Pemimpin itu harus kita ciptakan by design, bukan by accident

Surabaya (ANTARA) - Partai Keadilan Sejahtera (PKS) Jawa Timur menyiapkan desain besar untuk mencetak pemimpin daerah berkualitas melalui peluncuran Korps Trainer Akademi Pemimpin Indonesia (API) sebagai bagian dari penguatan kaderisasi berkelanjutan.

“Pemimpin itu harus kita ciptakan by design, bukan by accident. Karena tantangan ke depan semakin kompleks, maka kader harus dipersiapkan dengan serius, sistematis, dan terarah,” ujar Ketua Dewan Pimpinan Wilayah (DPW) PKS Jawa Timur Bagus Prasetia Lelana dalam keterangan di Surabaya, Jawa Timur, Minggu.
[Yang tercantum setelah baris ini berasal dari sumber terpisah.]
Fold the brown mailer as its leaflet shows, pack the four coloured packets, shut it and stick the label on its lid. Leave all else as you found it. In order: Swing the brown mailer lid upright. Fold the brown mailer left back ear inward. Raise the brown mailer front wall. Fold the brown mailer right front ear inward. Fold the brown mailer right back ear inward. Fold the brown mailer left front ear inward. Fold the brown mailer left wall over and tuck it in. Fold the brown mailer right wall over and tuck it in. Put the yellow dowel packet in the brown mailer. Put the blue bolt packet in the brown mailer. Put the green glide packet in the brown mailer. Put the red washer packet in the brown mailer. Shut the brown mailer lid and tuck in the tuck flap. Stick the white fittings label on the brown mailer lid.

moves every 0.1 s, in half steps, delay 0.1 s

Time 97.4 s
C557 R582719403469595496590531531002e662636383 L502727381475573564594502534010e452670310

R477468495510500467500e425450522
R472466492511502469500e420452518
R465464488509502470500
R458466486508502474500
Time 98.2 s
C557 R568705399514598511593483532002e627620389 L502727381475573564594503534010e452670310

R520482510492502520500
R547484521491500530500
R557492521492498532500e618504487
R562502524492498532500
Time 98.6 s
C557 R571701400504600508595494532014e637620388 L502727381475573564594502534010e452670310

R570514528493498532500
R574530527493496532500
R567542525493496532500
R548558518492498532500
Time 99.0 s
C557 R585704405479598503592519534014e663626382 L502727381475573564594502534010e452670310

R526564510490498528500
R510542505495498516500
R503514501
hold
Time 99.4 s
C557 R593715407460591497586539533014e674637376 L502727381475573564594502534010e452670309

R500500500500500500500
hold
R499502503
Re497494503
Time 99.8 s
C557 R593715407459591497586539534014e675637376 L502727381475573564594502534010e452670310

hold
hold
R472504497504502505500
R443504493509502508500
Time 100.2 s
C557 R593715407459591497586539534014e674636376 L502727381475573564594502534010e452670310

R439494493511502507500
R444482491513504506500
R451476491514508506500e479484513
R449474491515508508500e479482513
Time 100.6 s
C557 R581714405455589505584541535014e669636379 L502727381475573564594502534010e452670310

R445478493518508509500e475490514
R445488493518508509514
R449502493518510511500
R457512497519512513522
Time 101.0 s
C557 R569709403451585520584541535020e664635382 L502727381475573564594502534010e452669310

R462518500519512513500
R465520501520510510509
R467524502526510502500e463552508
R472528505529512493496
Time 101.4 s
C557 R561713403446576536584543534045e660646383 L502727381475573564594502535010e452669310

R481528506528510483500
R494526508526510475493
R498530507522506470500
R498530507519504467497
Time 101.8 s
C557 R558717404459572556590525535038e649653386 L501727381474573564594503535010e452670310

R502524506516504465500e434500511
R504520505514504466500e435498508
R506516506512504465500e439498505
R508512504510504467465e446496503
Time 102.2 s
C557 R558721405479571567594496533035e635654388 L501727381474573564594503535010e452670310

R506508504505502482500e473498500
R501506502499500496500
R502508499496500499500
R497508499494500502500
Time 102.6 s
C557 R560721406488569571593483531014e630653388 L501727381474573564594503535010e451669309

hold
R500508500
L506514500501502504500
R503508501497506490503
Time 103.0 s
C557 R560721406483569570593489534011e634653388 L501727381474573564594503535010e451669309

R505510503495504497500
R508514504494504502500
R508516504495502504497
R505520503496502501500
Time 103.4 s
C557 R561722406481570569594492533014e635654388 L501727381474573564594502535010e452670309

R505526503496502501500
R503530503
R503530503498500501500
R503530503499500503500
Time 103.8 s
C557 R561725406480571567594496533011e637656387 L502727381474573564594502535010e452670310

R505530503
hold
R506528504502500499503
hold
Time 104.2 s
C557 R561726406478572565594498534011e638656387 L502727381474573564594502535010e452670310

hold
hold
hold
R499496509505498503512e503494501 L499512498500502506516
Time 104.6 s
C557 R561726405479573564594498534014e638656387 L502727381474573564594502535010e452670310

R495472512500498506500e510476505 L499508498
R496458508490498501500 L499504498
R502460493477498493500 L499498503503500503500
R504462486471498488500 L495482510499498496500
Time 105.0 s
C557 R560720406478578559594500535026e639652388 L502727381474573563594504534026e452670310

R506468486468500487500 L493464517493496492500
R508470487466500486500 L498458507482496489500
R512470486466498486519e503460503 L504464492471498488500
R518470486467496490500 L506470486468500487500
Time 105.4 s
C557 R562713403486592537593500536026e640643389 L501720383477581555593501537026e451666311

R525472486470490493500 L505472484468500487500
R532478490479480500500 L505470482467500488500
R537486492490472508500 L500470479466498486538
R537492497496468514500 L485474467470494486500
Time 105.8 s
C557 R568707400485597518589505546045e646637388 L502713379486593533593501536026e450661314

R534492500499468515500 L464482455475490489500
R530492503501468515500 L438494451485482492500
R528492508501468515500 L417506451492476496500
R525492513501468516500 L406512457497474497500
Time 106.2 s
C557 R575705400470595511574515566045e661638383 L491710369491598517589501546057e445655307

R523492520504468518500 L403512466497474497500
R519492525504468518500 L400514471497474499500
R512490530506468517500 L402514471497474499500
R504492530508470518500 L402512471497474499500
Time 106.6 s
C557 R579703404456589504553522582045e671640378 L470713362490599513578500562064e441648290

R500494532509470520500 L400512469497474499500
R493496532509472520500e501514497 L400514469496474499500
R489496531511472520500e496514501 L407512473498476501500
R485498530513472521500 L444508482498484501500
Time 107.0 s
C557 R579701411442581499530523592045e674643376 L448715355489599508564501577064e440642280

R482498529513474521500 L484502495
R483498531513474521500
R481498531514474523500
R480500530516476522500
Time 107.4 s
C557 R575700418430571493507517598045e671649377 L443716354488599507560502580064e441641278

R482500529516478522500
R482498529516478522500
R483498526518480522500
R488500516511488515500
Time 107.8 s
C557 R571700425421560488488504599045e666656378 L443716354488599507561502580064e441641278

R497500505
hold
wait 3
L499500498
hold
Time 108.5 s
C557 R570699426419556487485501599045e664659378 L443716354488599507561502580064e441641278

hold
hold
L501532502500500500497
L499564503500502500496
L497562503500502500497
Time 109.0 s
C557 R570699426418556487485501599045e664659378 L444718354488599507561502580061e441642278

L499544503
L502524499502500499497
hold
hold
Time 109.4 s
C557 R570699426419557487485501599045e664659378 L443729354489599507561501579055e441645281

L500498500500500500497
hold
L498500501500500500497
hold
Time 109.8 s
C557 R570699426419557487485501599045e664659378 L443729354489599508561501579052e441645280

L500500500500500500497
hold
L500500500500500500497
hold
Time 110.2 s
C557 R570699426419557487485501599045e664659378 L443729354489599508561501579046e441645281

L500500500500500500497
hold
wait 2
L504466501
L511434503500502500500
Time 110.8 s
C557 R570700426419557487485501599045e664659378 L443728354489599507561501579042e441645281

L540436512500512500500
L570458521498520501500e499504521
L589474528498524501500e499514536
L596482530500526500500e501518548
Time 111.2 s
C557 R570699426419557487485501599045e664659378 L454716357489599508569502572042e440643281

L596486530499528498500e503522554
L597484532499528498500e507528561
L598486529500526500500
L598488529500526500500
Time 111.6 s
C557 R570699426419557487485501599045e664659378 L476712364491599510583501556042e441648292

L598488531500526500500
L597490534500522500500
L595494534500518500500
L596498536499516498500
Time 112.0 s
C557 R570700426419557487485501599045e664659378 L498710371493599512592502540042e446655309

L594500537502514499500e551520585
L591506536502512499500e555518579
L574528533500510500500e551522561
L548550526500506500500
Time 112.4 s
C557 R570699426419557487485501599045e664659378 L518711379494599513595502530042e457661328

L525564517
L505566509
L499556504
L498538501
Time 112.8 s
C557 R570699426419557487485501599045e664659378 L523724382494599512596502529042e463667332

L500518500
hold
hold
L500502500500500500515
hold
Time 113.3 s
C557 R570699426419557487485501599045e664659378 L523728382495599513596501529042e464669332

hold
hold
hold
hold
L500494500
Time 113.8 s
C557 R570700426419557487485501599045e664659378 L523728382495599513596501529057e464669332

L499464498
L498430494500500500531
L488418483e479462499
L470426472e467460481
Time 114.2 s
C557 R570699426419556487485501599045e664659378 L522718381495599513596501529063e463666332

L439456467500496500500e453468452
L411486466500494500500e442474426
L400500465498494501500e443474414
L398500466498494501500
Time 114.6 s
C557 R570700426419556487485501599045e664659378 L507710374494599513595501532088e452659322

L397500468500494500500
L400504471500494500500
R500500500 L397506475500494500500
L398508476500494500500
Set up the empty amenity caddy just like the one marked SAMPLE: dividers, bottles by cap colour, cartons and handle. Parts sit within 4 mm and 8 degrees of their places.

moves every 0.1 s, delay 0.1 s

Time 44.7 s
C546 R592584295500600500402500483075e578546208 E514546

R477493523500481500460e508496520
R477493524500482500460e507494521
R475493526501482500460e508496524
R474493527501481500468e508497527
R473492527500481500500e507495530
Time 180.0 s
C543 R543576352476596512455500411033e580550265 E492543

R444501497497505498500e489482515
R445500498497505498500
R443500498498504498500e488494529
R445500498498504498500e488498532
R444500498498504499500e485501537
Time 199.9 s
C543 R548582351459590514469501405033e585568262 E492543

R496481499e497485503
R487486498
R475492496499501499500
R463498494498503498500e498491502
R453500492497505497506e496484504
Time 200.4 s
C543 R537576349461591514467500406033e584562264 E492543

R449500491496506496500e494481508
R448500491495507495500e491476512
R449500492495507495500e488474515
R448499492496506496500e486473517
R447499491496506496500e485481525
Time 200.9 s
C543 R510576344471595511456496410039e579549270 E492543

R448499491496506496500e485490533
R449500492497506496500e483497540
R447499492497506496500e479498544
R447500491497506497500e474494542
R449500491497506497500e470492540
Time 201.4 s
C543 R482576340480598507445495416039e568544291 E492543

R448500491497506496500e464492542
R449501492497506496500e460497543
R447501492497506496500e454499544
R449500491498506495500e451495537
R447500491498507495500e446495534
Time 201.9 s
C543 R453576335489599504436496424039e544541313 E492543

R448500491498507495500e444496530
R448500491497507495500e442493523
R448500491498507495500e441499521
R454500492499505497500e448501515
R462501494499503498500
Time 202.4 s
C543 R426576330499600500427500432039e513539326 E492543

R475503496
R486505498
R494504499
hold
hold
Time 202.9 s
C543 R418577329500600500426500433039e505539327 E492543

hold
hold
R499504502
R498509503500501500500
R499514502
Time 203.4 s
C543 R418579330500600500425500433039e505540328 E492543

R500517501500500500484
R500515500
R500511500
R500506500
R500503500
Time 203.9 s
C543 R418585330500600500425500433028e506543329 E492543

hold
Dia mengatakan peluncuran Korps Trainer API oleh Bidang Kepemimpinan Pelatihan dan Pengembangan Kepemimpinan Partai (BPPKP) DPW PKS Jatim sebagai langkah untuk menyiapkan kader pemimpin secara terstruktur.

Bagus menjelaskan bahwa pembentukan korps trainer merupakan bagian dari desain besar partai dalam menyiapkan anggota legislatif di berbagai tingkatan serta kepala daerah di Jatim.

“Korps itu kumpulan yang punya rasa korsa, satu sakit semua merasakan, satu bergerak semua bergerak. Ini yang ingin kita bangun dalam tubuh kader PKS,” ujarnya.

Menurut dia, kebutuhan pemimpin di Jawa Timur cukup besar seiring target politik PKS pada pemilu mendatang, termasuk pemenuhan calon anggota DPR RI, DPRD provinsi, hingga DPRD kabupaten/kota.

Sementara itu, Ketua BPPKP DPW PKS Jawa Timur Puguh Wiji Pamungkas mengatakan pembentukan korps trainer merupakan tindak lanjut hasil Rapat Kerja Wilayah (Rakerwil) yang menekankan penguatan ekosistem pelatihan kepemimpinan.

“Kita butuh ekosistem trainer yang kuat, karena trainer ini adalah instrumen utama dalam melahirkan pemimpin yang tangguh. Tidak cukup hanya program, tetapi harus ada sistem pelatihan yang terstruktur,” ujar Puguh.

API akan difokuskan pada tiga segmen utama, yakni pengurus partai, pejabat publik, dan calon pejabat publik untuk memastikan seluruh elemen memiliki kapasitas kepemimpinan memadai.

“Harapannya, dari proses ini akan lahir pemimpin yang tidak hanya bersih dan profesional, tetapi juga memiliki jiwa kenegarawanan,” katanya.